Kuryakin shrugged, in a rather French manner, as if to say this were far too complicated an issue to be addressed in mere language.
"But you did do something?" persisted Peter, "Even though you didn't know Black well and had no idea if he was telling the truth? Rather selflessly noble of you."
Kuryakin scowled at the street outside, but said nothing.
"I don't suppose," said Wimsey in frustration, "that you have any idea why he picked you?"

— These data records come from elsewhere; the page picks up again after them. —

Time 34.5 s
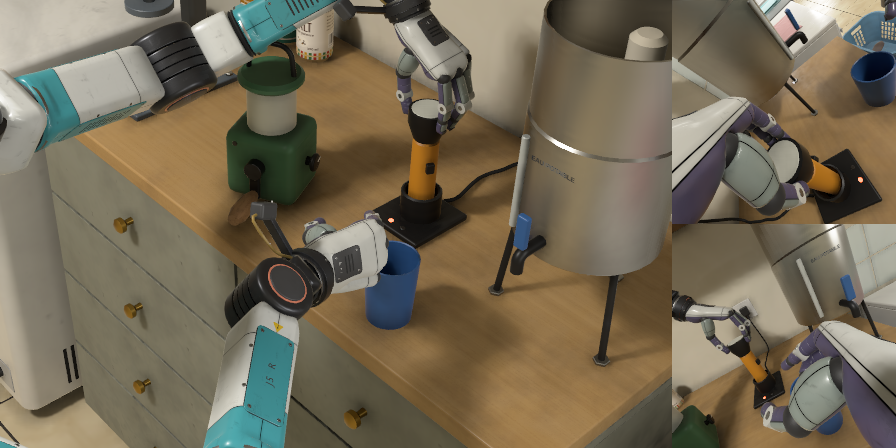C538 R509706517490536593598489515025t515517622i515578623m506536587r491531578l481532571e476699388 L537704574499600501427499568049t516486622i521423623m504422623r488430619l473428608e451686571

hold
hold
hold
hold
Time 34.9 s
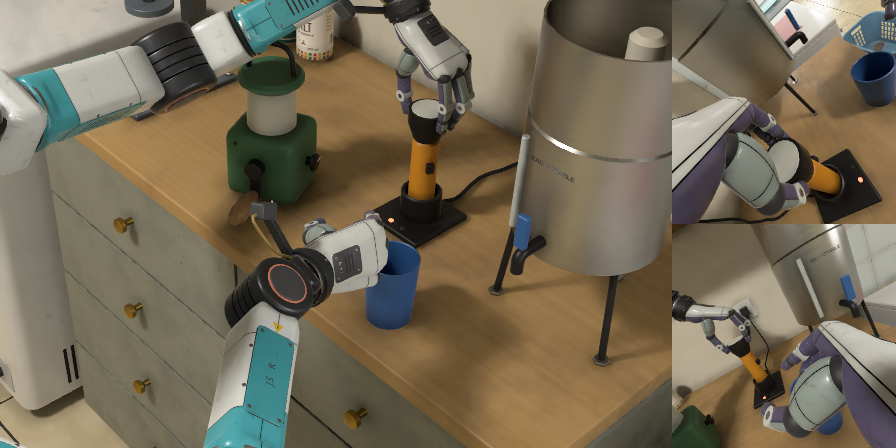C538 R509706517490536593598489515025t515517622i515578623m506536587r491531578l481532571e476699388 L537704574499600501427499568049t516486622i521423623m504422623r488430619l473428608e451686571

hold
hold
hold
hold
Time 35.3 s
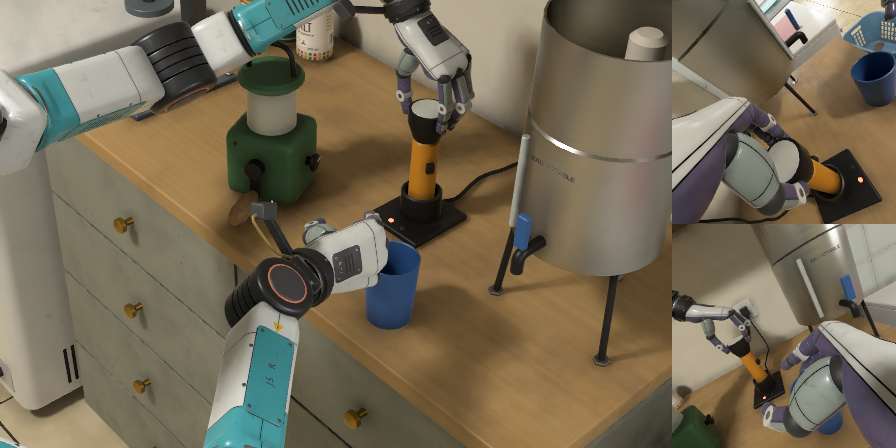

For the first time Kuryakin turned his head to look directly at him, his eyes blue and guileless. "It beats me," he said, the slang expression sitting oddly with his accent. "I thought he couldn't stand me. He started an argument every time we met."
There was a slightly strained silence. In the back seat, Bunter shifted uncomfortably but kept his counsel.
"And yet you took up the torch," said Wimsey at last. "Why? You must have had a reason."
Kuryakin hunched down in his seat. "I was curious," he said defensively, "so I got hold of a copy of Duffield's Royal Society paper, and it was true that it was a significant departure from his previous work."
Lord Peter nodded appreciatively, and Kuryakin, apparently encouraged, became more forthcoming. "After that I kept my eyes on him, to see if he showed any signs of a guilty conscience, and I think he must have noticed, because he started watching me back. I would look up from eating in Hall and find him staring at me. And once I came back from the Lab early, because I was feeling unwell, and met him coming down my staircase. I mean, he's the Master and he can go where he likes, but I know he wasn't visiting anyone else on the staircase, because all the oaks were sported, except Carruthers', and Carruthers said no-one had knocked on his door. That struck me as odd, but I didn't see what I could do about it, and anyway, it was hardly evidence of plagiarism. And then you turned up, and Duffield was so anxious to stress that you were his friend and that you worked for the intelligence services, and I remembered Black's letter, and that Duffield had had some sort of hold over him, and I was afraid he might have something similar in mind for me. So I thought I had better satisfy myself once and for all whether Dr Black had been speaking the truth, and I looked into Turing's files to see if there was anything corresponding to Duffield's paper."
"And there wasn't, of course," said Wimsey, "but there were great big gaps in the files. And that struck you as suspicious."
"Yes. But I couldn't get all the way through them in one night – there are boxes and boxes of the things – so I came back to have another look. And you caught me."
He cast a sideways look at Lord Peter, as if to see how he was taking it. "What happens now?" he asked. "You said you weren't going to let Duffield get away with it. What do you have in mind?"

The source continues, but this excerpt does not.